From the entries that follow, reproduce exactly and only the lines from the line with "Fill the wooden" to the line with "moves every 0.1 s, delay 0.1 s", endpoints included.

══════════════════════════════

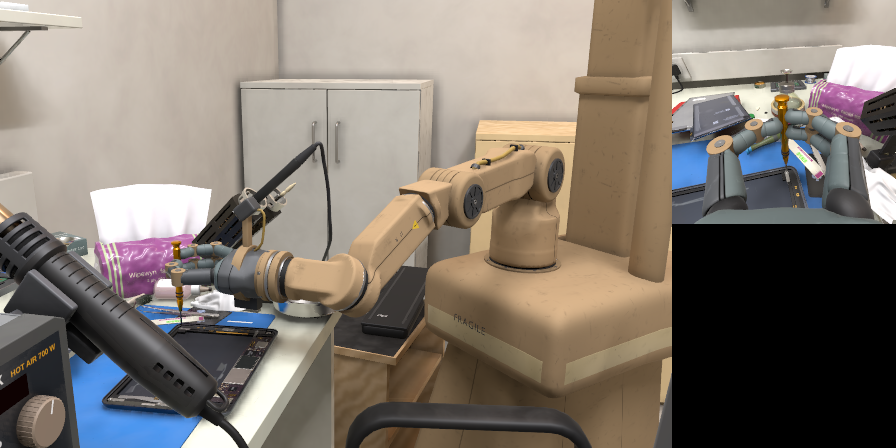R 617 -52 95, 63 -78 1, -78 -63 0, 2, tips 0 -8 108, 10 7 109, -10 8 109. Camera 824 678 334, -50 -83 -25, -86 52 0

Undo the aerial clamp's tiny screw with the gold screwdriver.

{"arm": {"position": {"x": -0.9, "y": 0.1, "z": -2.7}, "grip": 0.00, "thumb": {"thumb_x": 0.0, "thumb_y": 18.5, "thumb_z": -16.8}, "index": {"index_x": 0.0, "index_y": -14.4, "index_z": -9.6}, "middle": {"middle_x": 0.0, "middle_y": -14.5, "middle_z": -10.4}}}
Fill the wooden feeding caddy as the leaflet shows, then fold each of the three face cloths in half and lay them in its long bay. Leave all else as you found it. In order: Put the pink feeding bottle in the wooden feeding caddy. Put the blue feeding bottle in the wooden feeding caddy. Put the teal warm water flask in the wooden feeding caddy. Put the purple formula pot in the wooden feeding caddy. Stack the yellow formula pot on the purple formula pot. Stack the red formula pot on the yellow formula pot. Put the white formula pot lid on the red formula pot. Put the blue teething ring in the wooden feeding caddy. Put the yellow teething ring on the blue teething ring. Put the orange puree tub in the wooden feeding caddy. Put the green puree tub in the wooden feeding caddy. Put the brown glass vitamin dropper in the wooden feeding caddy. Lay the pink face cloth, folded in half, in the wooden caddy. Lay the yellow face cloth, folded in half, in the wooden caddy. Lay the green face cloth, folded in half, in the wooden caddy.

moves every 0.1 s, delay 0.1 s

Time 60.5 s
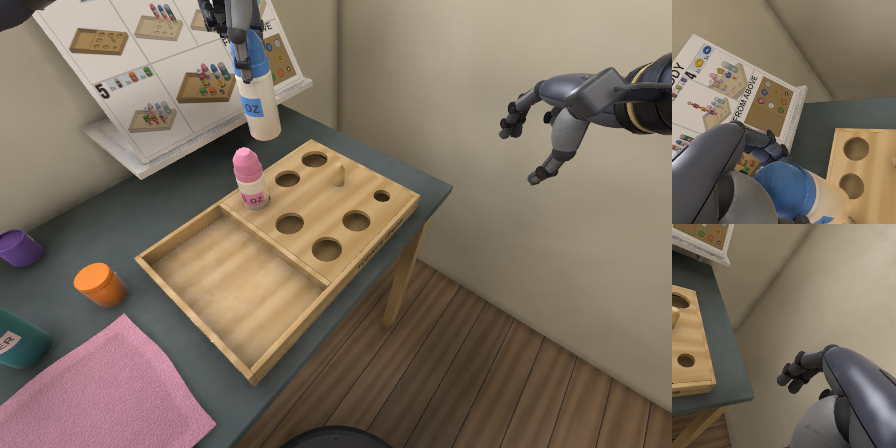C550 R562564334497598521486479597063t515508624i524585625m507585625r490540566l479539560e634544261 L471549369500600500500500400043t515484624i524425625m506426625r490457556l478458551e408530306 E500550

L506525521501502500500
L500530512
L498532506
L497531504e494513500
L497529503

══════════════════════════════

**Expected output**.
Fill the wooden feeding caddy as the leaflet shows, then fold each of the three face cloths in half and lay them in its long bay. Leave all else as you found it. In order: Put the pink feeding bottle in the wooden feeding caddy. Put the blue feeding bottle in the wooden feeding caddy. Put the teal warm water flask in the wooden feeding caddy. Put the purple formula pot in the wooden feeding caddy. Stack the yellow formula pot on the purple formula pot. Stack the red formula pot on the yellow formula pot. Put the white formula pot lid on the red formula pot. Put the blue teething ring in the wooden feeding caddy. Put the yellow teething ring on the blue teething ring. Put the orange puree tub in the wooden feeding caddy. Put the green puree tub in the wooden feeding caddy. Put the brown glass vitamin dropper in the wooden feeding caddy. Lay the pink face cloth, folded in half, in the wooden caddy. Lay the yellow face cloth, folded in half, in the wooden caddy. Lay the green face cloth, folded in half, in the wooden caddy.

moves every 0.1 s, delay 0.1 s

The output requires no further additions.